For copper-dependent Chile, declining prices amid the coronavirus outbreak could trigger either an economic stagnation or contraction this year. "Just as oil has come down, a lot the price of copper has also fallen quite drastically," Lanau said. "[The outbreak] adds to the shock they already suffered."

However, Chile's low public debt and relatively good external buffers serve as a cushion for further shocks, Lanau noted. "Chile will suffer as every other commodity exporter, but, specially in a region in relative terms, is in a good position to handle what's coming."

The same can be said for major liquid natural gas exporters like Qatar, which can tap on its large reserves to pay off external liabilities. "That underlines Qatar's strong balance sheet because CDS measures the risk of government default and investors still see that as very low," according to Akber Khan, senior director of asset management at Al Rayan Investment.

A rough road ahead

With no end in sight for the pandemic, the climb in CDS prices both for emerging and developed economies will likely to continue. "In order for the risk capital to return, we would need to see the number of global daily infections to start declining," Glossop said. "But as it stands, that looks to be someway off. As of the moment, we probably suspect that risky assets will remain on pressure for sometime yet."

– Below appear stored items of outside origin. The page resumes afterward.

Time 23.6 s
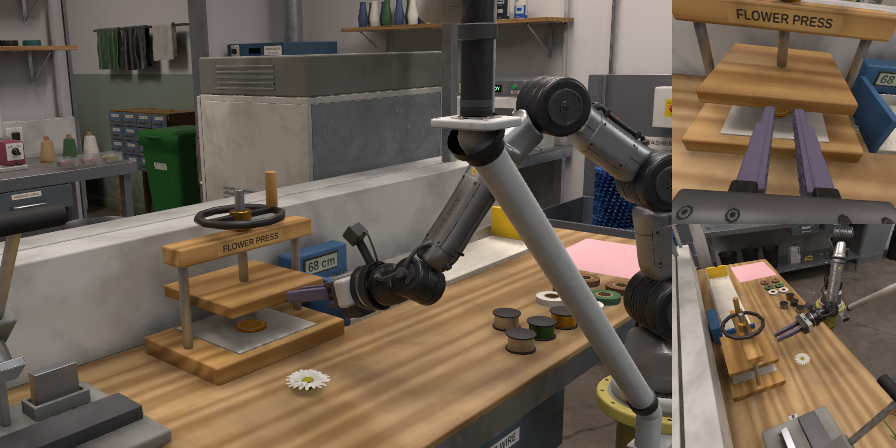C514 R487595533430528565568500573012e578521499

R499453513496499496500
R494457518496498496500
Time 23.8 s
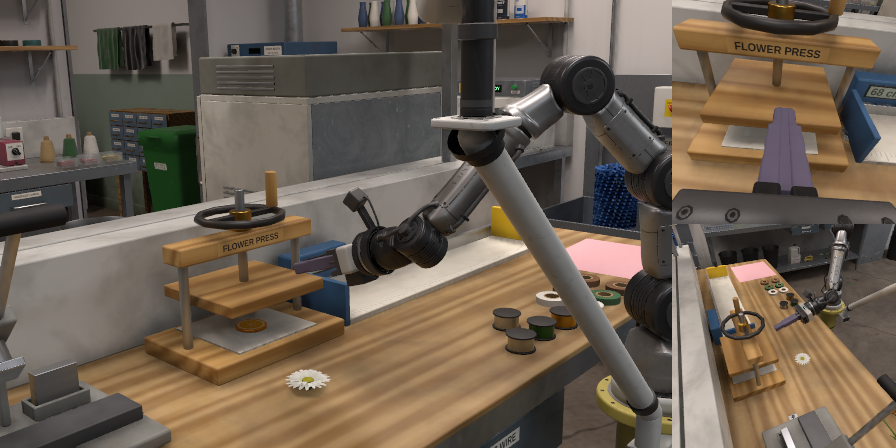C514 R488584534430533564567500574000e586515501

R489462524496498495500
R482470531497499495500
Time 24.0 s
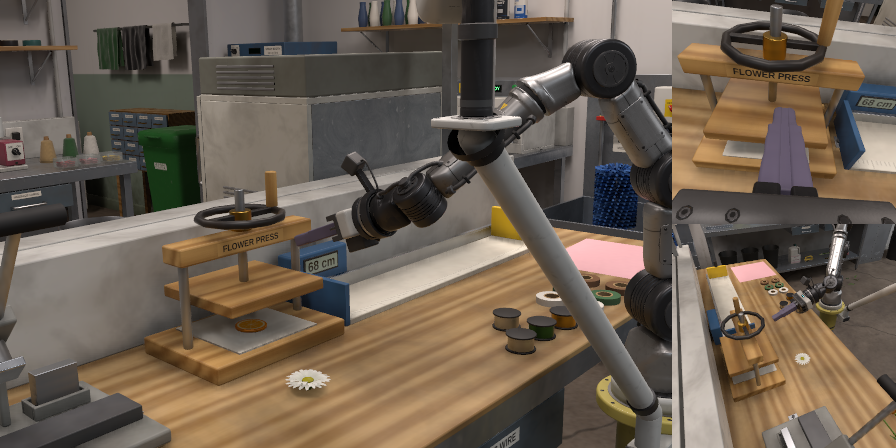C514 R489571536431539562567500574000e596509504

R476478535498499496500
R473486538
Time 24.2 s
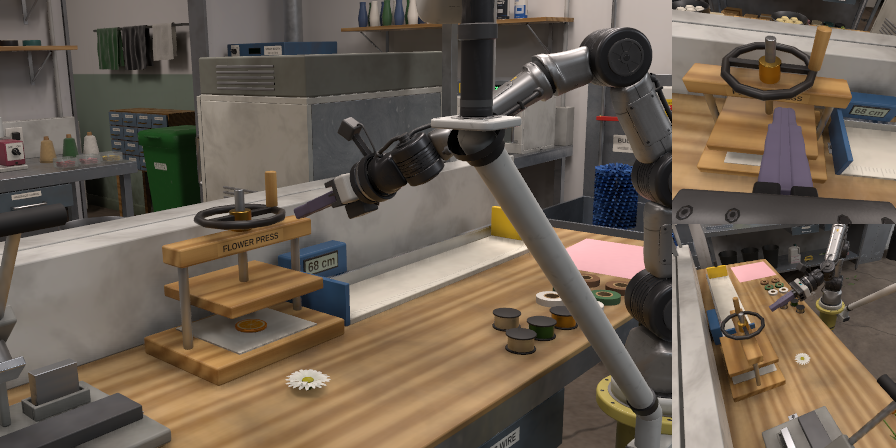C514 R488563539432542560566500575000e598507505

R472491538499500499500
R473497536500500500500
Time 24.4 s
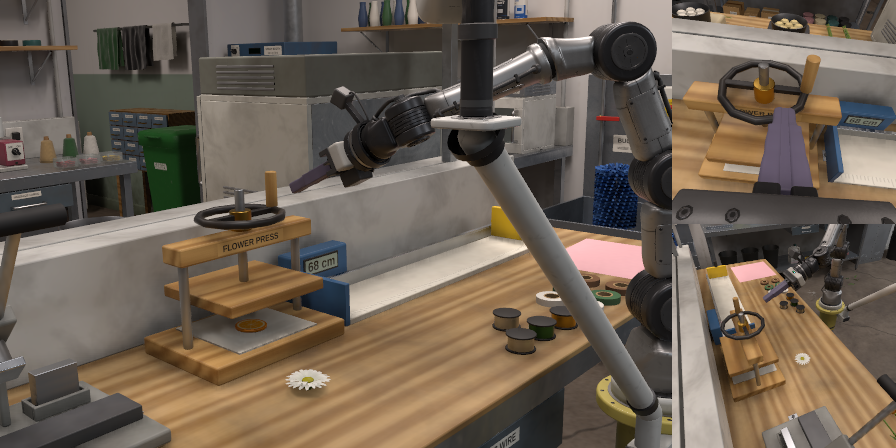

On the other hand, it may be too early too call if some sovereigns will default on their obligations as a result of the pressure posed by the coronavirus pandemic. "The reality is that we still have much to learn about the coronavirus and the conditions under which it may proliferate," Sparks said. "The bond market is definitely signaling serious concern over the impact of the virus on emerging market countries, but market bond spreads are generally not trading near distress levels."